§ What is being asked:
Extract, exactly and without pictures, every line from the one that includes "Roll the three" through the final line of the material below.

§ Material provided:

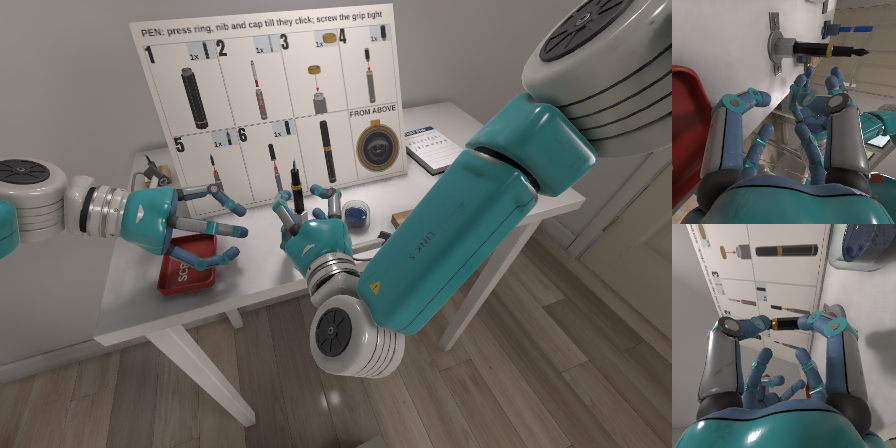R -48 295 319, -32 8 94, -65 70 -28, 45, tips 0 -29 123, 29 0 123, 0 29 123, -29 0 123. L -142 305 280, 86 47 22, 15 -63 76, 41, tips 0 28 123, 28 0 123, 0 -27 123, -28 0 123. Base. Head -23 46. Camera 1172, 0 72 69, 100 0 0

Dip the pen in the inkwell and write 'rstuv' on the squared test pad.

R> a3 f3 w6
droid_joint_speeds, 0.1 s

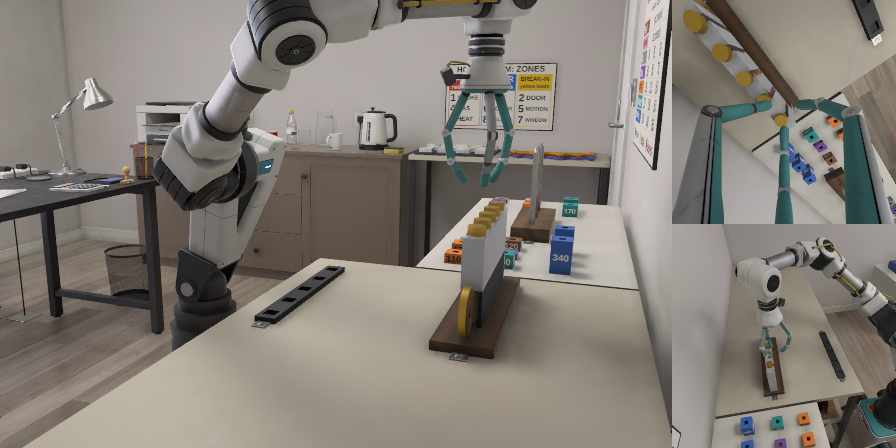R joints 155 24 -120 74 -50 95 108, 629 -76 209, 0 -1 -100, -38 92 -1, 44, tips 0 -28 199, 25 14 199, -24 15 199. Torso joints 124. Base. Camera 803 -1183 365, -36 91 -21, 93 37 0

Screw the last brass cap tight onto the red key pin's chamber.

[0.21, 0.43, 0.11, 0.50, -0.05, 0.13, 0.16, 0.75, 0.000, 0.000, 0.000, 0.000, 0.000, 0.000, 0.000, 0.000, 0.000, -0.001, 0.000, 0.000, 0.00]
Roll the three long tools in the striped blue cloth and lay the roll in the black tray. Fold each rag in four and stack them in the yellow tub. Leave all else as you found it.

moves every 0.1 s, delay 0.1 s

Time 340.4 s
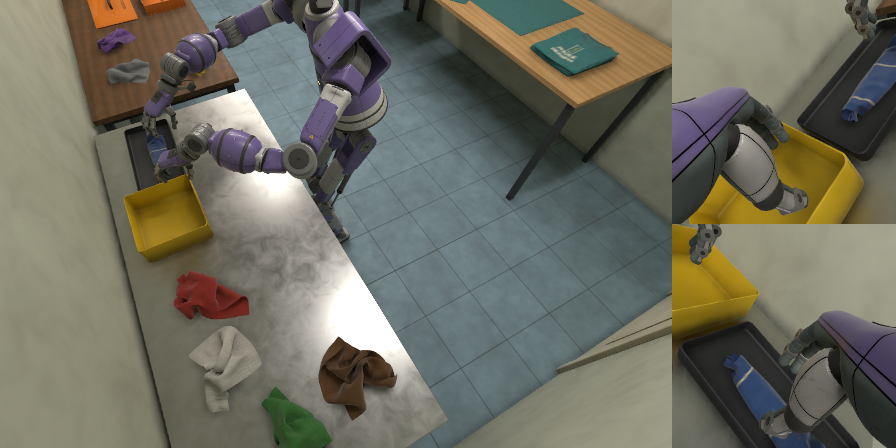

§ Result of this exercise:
Roll the three long tools in the striped blue cloth and lay the roll in the black tray. Fold each rag in four and stack them in the yellow tub. Leave all else as you found it.

moves every 0.1 s, delay 0.1 s

Time 340.4 s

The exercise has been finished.